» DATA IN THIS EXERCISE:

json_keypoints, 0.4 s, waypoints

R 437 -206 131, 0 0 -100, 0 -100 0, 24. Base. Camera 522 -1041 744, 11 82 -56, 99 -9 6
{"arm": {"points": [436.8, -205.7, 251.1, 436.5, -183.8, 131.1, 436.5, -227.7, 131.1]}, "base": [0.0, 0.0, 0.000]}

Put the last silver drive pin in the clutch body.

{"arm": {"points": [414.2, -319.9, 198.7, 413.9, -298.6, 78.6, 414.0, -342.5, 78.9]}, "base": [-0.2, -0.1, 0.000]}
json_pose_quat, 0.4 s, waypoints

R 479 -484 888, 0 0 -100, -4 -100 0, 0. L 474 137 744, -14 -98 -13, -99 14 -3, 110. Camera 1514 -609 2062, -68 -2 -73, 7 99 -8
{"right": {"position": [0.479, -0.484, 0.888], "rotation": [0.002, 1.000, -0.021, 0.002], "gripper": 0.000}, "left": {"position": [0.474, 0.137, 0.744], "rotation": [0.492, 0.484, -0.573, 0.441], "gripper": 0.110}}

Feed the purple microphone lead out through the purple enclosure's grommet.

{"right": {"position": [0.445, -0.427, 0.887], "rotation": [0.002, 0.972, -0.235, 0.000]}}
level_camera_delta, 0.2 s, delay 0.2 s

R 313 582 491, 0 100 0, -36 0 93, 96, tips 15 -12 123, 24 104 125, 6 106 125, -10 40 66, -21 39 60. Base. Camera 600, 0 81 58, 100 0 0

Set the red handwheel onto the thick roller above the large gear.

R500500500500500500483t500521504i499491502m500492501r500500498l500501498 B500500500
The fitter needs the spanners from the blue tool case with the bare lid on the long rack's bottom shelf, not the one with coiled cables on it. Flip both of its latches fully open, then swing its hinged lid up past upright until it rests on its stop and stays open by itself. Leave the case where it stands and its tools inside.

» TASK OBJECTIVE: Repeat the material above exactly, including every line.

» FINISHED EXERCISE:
json_keypoints, 0.4 s, waypoints

R 437 -206 131, 0 0 -100, 0 -100 0, 24. Base. Camera 522 -1041 744, 11 82 -56, 99 -9 6
{"arm": {"points": [436.8, -205.7, 251.1, 436.5, -183.8, 131.1, 436.5, -227.7, 131.1]}, "base": [0.0, 0.0, 0.000]}

Put the last silver drive pin in the clutch body.

{"arm": {"points": [414.2, -319.9, 198.7, 413.9, -298.6, 78.6, 414.0, -342.5, 78.9]}, "base": [-0.2, -0.1, 0.000]}
json_pose_quat, 0.4 s, waypoints

R 479 -484 888, 0 0 -100, -4 -100 0, 0. L 474 137 744, -14 -98 -13, -99 14 -3, 110. Camera 1514 -609 2062, -68 -2 -73, 7 99 -8
{"right": {"position": [0.479, -0.484, 0.888], "rotation": [0.002, 1.000, -0.021, 0.002], "gripper": 0.000}, "left": {"position": [0.474, 0.137, 0.744], "rotation": [0.492, 0.484, -0.573, 0.441], "gripper": 0.110}}

Feed the purple microphone lead out through the purple enclosure's grommet.

{"right": {"position": [0.445, -0.427, 0.887], "rotation": [0.002, 0.972, -0.235, 0.000]}}
level_camera_delta, 0.2 s, delay 0.2 s

R 313 582 491, 0 100 0, -36 0 93, 96, tips 15 -12 123, 24 104 125, 6 106 125, -10 40 66, -21 39 60. Base. Camera 600, 0 81 58, 100 0 0

Set the red handwheel onto the thick roller above the large gear.

R500500500500500500483t500521504i499491502m500492501r500500498l500501498 B500500500
The fitter needs the spanners from the blue tool case with the bare lid on the long rack's bottom shelf, not the one with coiled cables on it. Flip both of its latches fully open, then swing its hinged lid up past upright until it rests on its stop and stays open by itself. Leave the case where it stands and its tools inside.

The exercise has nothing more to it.